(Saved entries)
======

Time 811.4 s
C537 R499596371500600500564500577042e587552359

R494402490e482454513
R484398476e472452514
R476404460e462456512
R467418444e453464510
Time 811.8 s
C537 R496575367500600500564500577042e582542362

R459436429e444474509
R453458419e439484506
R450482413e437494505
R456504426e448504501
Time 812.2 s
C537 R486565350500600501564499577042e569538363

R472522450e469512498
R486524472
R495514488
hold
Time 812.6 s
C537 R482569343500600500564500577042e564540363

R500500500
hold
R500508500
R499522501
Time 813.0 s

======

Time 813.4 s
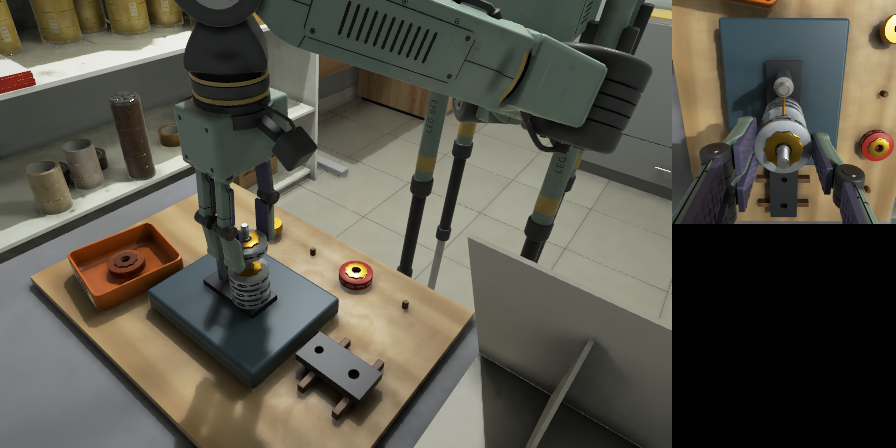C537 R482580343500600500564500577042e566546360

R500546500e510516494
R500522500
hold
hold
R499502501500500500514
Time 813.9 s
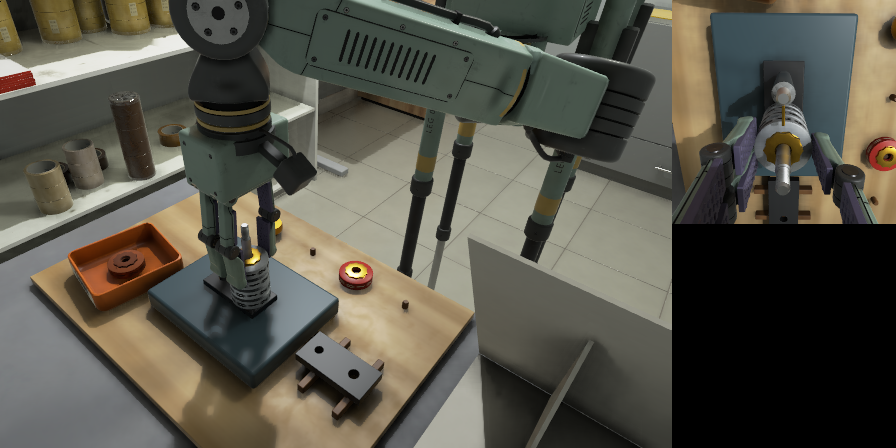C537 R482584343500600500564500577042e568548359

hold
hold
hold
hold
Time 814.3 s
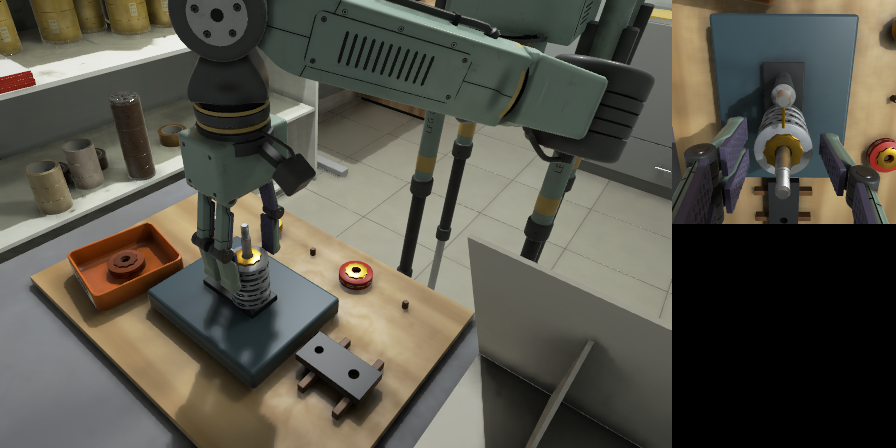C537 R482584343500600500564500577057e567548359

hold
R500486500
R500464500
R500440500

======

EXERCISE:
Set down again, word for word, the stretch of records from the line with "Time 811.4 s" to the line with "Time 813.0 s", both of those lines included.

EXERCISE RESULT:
Time 811.4 s
C537 R499596371500600500564500577042e587552359

R494402490e482454513
R484398476e472452514
R476404460e462456512
R467418444e453464510
Time 811.8 s
C537 R496575367500600500564500577042e582542362

R459436429e444474509
R453458419e439484506
R450482413e437494505
R456504426e448504501
Time 812.2 s
C537 R486565350500600501564499577042e569538363

R472522450e469512498
R486524472
R495514488
hold
Time 812.6 s
C537 R482569343500600500564500577042e564540363

R500500500
hold
R500508500
R499522501
Time 813.0 s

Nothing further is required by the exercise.